Maroc et Russie renforcent coopération commerciale et investissements dans santé, logistique et numérique
Maroc et Russie : nouveaux axes de coopération économique autour du commerce, des investissements, de la logistique, de la santé et du numérique
Maroc et Russie renforcent leur coopération économique : commerce, investissements, logistique, santé et numérique — perspectives et projets détaillés.
Alexey Andreev, représentant commercial de la Fédération de Russie au Royaume du Maroc, dresse un panorama des nouvelles opportunités entre les deux pays, soulignant une diversification des échanges au-delà des segments traditionnels. Selon son analyse, le commerce bilatéral conserve un rôle central, mais c’est la montée en puissance d’investissements ciblés, l’amélioration des infrastructures logistiques et la coopération dans la santé et le numérique qui devraient structurer la relation économique à court et moyen terme. Ce renouveau intervient dans un contexte où entreprises et autorités cherchent des partenariats stables et des chaînes d’approvisionnement résilientes.
Principaux secteurs identifiés
Andreev met en avant plusieurs secteurs porteurs. Le commerce de biens agricoles et agroalimentaires, les matières premières, ainsi que les produits manufacturés constituent toujours l’ossature des échanges. En parallèle, la transition vers des secteurs à plus forte valeur ajoutée — tels que les technologies numériques, les services logistiques avancés, les équipements médicaux et la pharmaceutique — est présentée comme une priorité. Ces segments offrent des marges de progression grâce à la demande croissante au Maroc pour des solutions technologiques et des capacités productives locales.

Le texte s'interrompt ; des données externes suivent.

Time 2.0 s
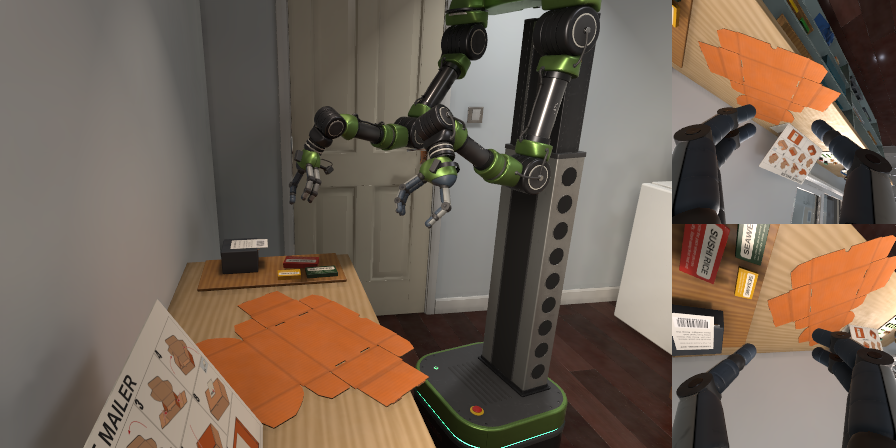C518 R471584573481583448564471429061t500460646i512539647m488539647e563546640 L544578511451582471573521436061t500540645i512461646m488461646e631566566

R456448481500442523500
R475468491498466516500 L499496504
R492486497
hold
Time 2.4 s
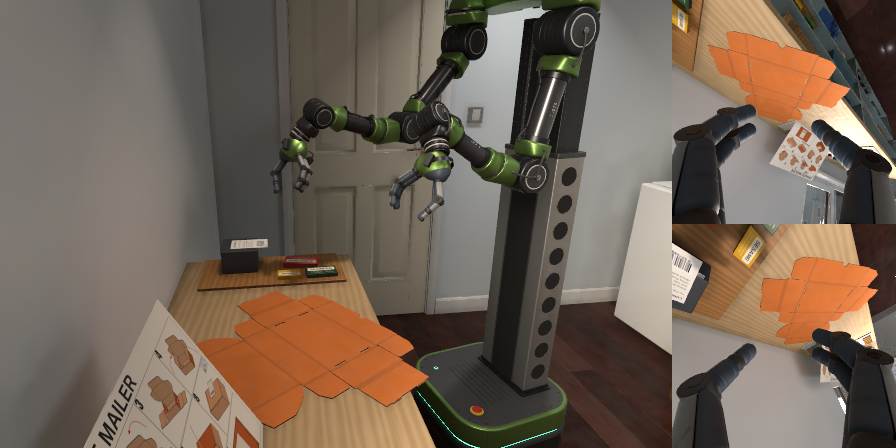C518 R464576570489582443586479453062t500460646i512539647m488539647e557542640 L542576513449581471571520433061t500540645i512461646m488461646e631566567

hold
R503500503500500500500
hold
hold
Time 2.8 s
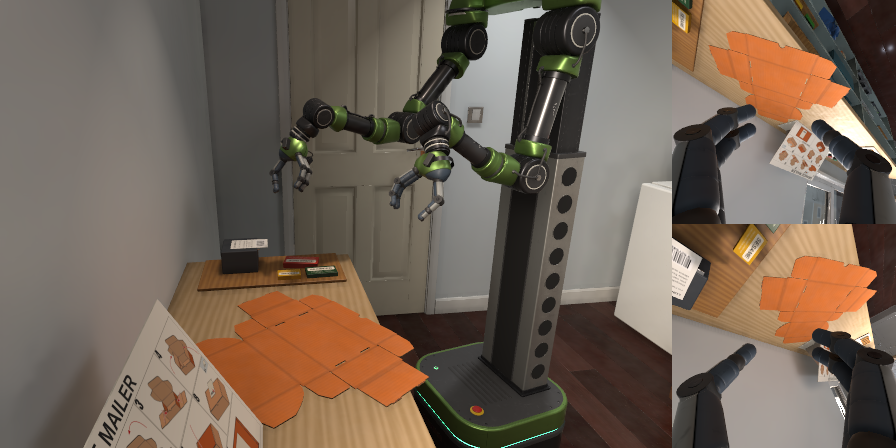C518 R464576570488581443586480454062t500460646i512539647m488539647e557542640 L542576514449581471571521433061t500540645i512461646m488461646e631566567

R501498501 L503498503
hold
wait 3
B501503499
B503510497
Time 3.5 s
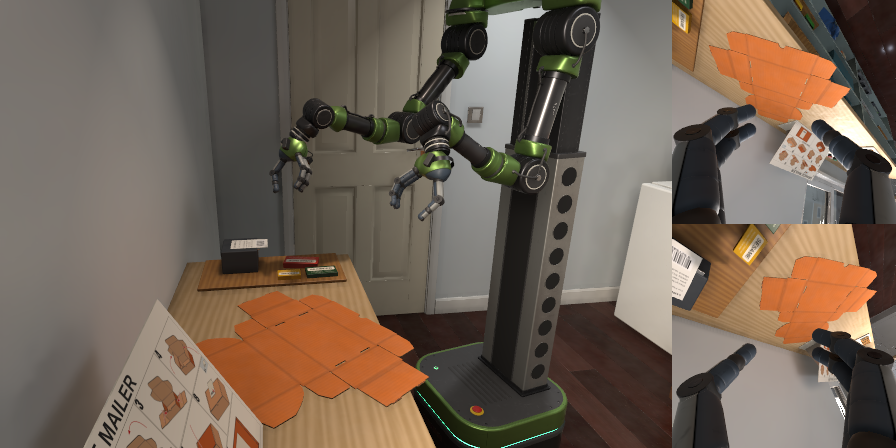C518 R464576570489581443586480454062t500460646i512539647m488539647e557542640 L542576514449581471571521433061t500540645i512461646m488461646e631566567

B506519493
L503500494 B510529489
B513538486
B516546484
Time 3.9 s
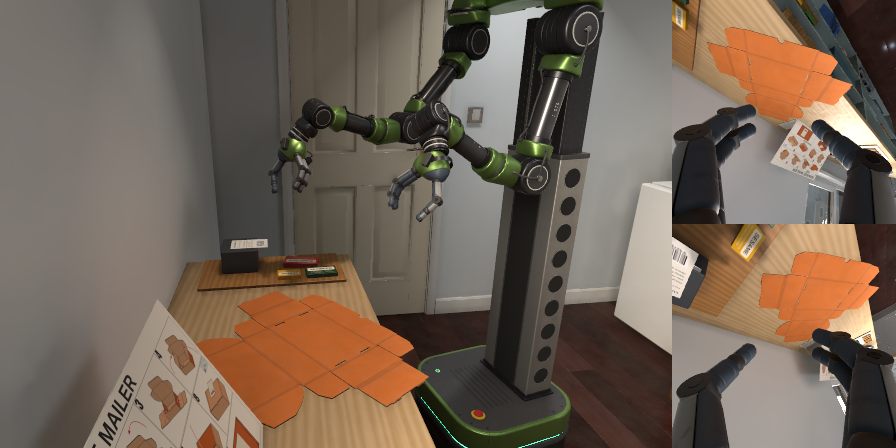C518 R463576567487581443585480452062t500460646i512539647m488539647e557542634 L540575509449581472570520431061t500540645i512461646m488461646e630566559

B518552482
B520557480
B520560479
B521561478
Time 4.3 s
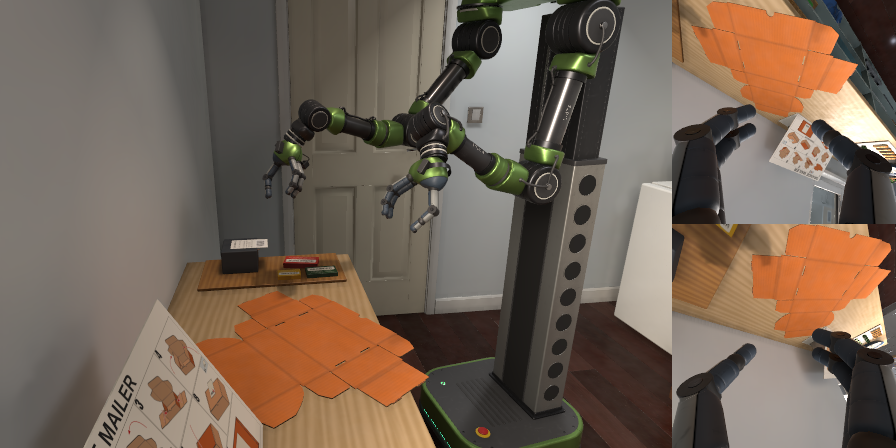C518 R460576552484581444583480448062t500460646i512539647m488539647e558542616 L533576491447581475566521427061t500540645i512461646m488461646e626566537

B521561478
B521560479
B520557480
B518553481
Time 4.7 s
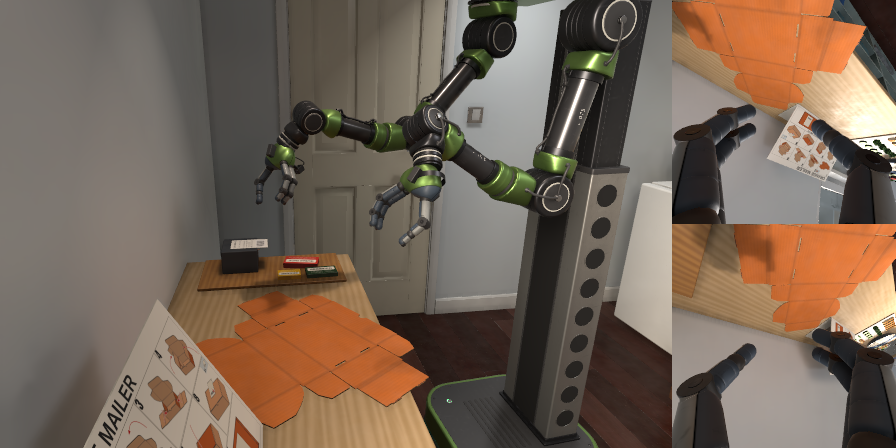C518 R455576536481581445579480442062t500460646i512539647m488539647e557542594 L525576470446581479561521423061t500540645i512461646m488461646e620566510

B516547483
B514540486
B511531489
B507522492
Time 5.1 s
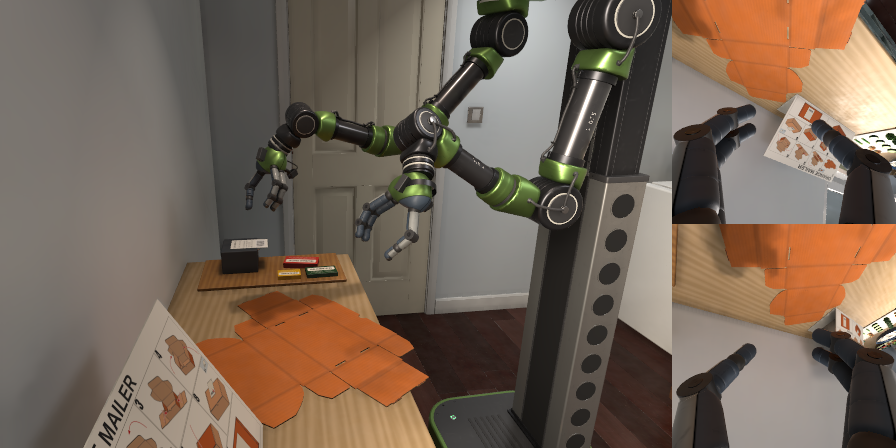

Flux commerciaux et opportunités d’export
Le représentant commercial signale une multiplication des opportunités pour les exportateurs marocains, notamment dans les filières agroalimentaires, les produits de la mer et les services liés au tourisme d’affaires. Du côté russe, les fournisseurs d’équipements industriels, d’engrais et d’énergie restent des acteurs majeurs. La diversification des offres permet à des PME des deux pays d’accéder à de nouveaux marchés, tandis que les entreprises de plus grande taille peuvent capitaliser sur des contrats structurants et des partenariats industriels.
Investissements et projets prioritaires
Les investissements directs bilatéraux sont identifiés comme un levier essentiel. Andreev souligne l’intérêt pour des projets conjoints dans la production agro-industrielle, la transformation locale et les zones industrielles dédiées aux exportations. Des coentreprises et des accords de transfert de technologie figurent parmi les pistes privilégiées pour accroître la valeur ajoutée locale et réduire la dépendance aux importations. Le développement de zones franches et d’incitations fiscales au Maroc peut favoriser l’implantation d’investisseurs russes, tandis que la participation de capitaux marocains à des projets en Russie est envisagée sur des bases similaires.

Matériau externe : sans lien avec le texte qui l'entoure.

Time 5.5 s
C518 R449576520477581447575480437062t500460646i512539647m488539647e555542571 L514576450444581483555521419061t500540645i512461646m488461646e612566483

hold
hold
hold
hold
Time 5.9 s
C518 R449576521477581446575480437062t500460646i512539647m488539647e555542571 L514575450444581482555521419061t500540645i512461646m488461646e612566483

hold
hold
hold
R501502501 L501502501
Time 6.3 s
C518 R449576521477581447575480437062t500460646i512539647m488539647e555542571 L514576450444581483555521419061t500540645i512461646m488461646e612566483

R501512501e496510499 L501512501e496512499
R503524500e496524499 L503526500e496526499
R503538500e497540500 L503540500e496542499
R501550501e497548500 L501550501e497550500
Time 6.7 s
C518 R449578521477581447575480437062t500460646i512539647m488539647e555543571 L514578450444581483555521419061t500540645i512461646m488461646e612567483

Infrastructures logistiques et corridors commerciaux
La logistique apparaît comme une condition sine qua non pour convertir les opportunités en résultats concrets. Améliorer les liaisons maritimes, optimiser les corridors terrestres et développer les capacités portuaires et ferroviaires sont des priorités mises en exergue. Des accords pour faciliter le transit, réduire les délais de dédouanement et renforcer la connectivité intermodale permettraient d’abaisser les coûts et d’accroître la compétitivité des échanges. Le renforcement des services de transport et de chaîne d’approvisionnement est présenté comme un investissement stratégique pour les opérateurs privés et les autorités publiques.
Santé, pharmaceutique et numérique : nouveaux vecteurs de coopération
La santé et le numérique représentent des domaines où l’expertise et la demande se rencontrent. Andreev évoque des opportunités de coopération pharmaceutique, notamment en matière de production et d’approvisionnement en équipements médicaux, ainsi que des partenariats pour renforcer les capacités locales de fabrication. Le numérique, quant à lui, ouvre la voie à des échanges de compétences, des projets communs en cybersécurité, télécommunications et plateformes de services. Le développement de formations conjuguées et de centres de recherche partenariaux pourrait accélérer le transfert de savoir-faire et soutenir la montée en compétence des acteurs locaux.
En synthèse, la relation économique entre le Maroc et la Russie évolue vers une coopération plus diversifiée et structurée, où le commerce traditionnel cohabite avec des initiatives d’investissement, des améliorations logistiques et des projets dans la santé et le numérique. Les entreprises des deux pays sont invitées à explorer ces pistes, tandis que l’action concertée des autorités et des opérateurs privés sera décisive pour transformer les intentions en projets concrets et durables.